ZINC22:Directory structure
Jump to navigation
Jump to search
ZINC is organized by heavy atom count (HAC), lipophilicity (calculated LogP), charge (from -4 to +4), and format (Mol2, SDF, PDBQT, and DB2).
Files contain up to 5000 molecules in a compressed tarballs (.tgz).
The data is organized into sub-directories to make the files more managable, as follows.
The files are organized as follows /zinc-22<layer>/H??/H??[PM]???/[a-z]/H??[PM]???-<charge>.*.<format>.tgzwhere:
- layer is a single letter, a-z, used only to create the database in parallel.
- H?? is the heavy atom count, and currently ranges from H04 to H29
- H??[PM]??? is the HAC/LogP bin. For instance, H23P130 contains molecules with 23 heavy atoms and RDKit calculated logP between 1.300 and 1.399.
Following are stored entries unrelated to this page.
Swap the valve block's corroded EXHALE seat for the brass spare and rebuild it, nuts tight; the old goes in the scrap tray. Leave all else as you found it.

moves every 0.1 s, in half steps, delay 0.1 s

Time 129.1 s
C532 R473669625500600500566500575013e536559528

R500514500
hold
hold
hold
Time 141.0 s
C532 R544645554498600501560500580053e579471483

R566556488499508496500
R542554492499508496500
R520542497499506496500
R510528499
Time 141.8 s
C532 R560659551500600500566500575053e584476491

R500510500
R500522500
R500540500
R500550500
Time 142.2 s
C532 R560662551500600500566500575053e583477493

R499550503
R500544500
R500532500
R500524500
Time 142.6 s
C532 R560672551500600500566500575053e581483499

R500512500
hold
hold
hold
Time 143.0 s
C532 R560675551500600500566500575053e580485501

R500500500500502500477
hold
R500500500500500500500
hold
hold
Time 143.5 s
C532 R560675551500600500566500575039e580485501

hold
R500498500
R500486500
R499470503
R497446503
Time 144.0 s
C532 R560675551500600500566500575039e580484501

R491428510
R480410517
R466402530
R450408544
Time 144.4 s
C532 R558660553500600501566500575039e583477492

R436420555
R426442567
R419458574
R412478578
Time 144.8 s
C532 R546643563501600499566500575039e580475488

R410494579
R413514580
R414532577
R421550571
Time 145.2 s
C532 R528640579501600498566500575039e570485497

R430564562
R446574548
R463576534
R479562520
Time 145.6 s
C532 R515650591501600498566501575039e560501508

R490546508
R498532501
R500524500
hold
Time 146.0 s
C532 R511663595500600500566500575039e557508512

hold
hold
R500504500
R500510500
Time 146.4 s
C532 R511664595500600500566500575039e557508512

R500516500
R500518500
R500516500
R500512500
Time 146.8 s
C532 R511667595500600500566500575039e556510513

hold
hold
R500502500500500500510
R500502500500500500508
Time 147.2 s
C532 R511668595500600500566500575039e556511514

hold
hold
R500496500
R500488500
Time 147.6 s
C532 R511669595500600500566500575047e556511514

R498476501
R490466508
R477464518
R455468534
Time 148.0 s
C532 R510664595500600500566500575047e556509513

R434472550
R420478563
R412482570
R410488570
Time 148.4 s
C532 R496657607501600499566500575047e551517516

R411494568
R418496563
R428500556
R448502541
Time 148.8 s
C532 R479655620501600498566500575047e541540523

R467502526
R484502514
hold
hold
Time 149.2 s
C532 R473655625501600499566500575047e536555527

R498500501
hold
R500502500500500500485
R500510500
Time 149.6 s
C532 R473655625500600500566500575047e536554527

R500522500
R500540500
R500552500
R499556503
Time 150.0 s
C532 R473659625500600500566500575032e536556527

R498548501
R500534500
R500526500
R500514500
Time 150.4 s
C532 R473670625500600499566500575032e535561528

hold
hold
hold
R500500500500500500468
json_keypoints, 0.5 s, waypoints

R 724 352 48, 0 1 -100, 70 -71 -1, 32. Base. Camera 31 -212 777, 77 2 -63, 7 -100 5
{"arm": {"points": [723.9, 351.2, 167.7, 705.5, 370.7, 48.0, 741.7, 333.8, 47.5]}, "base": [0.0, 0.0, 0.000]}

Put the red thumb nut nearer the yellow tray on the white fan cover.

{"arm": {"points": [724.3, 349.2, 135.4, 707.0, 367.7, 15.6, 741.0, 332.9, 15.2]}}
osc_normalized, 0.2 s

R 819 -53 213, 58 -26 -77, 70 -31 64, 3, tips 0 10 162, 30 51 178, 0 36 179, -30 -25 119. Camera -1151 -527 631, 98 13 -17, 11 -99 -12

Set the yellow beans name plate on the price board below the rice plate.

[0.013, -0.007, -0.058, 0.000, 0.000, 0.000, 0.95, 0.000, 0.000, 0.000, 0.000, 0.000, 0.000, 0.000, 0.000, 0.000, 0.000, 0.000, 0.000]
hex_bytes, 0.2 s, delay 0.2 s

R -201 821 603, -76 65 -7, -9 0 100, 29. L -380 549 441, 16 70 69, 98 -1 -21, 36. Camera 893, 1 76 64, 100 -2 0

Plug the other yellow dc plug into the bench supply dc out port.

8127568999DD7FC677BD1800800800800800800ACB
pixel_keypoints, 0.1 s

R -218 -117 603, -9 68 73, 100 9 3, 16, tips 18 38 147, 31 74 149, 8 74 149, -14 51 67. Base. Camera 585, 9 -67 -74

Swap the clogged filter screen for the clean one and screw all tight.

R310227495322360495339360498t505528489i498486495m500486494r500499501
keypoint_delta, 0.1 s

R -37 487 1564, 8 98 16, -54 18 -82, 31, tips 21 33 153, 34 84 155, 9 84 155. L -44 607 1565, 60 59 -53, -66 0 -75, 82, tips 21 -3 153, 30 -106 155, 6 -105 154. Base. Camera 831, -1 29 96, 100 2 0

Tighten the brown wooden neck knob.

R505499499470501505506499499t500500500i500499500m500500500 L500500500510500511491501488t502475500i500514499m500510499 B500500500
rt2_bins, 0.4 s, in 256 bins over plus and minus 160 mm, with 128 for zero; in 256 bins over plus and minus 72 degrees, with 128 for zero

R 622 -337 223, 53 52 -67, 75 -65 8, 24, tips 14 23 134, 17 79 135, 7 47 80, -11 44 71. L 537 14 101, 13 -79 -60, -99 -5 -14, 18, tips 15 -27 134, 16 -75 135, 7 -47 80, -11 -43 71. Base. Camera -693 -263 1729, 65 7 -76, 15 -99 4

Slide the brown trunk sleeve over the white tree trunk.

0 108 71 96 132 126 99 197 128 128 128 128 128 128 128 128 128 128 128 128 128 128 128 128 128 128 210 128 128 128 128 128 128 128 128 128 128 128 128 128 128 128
- And H25M000 is molecules with 25 heavy atoms and logP between 0.00 and -0.999. P =plus and M=minus logP
- Within the tranche, a-z is a hash to limit the number of files per directory
- charge is the net molecular charge following the InChiKey convention, thus N=0, M=-1, O=+2 and so on beween -4 and +4.
- format is one of mol2, sdf, pdbqt, db2.